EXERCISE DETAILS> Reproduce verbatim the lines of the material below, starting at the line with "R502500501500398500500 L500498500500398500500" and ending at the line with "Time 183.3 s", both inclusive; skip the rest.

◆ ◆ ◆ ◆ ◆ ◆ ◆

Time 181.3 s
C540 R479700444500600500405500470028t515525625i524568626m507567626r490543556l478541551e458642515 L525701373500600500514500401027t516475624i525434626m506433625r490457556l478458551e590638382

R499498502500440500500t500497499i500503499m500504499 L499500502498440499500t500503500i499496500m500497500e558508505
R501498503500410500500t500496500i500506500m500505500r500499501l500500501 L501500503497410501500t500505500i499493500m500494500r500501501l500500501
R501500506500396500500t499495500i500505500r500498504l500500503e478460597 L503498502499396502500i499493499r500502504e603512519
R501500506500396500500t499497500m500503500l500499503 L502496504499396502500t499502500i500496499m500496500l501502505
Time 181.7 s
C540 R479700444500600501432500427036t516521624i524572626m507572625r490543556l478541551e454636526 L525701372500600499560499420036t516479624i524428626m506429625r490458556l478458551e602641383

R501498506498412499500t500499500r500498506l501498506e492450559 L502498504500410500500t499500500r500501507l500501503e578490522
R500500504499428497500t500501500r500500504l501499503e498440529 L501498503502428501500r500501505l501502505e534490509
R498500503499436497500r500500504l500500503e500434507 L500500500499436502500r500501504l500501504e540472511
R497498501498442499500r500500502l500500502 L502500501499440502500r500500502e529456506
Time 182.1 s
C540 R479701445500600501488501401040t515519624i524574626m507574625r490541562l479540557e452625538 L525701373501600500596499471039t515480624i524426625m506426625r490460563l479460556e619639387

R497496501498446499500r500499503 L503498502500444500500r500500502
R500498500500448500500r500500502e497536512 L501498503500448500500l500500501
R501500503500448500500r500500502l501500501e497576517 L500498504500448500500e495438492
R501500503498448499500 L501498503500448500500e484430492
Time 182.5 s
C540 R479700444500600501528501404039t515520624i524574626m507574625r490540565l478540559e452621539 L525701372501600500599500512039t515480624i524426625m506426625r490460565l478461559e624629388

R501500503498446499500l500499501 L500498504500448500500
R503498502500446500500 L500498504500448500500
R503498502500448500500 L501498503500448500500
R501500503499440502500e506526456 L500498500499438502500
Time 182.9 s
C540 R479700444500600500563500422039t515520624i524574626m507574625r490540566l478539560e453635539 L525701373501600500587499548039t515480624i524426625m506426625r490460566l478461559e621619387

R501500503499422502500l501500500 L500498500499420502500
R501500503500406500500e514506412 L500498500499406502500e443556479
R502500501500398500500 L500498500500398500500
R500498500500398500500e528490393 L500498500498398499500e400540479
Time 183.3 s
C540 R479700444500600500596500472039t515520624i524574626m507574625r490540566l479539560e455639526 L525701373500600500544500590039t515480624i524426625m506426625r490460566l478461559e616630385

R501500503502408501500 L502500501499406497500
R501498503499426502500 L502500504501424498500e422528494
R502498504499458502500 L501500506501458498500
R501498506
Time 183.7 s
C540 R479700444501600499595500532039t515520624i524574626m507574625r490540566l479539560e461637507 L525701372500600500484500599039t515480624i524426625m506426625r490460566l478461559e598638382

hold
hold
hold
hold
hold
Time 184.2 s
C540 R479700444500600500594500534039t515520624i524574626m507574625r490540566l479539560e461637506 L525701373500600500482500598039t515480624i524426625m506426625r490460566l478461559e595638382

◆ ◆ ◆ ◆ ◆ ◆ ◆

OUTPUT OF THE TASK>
R502500501500398500500 L500498500500398500500
R500498500500398500500e528490393 L500498500498398499500e400540479
Time 183.3 s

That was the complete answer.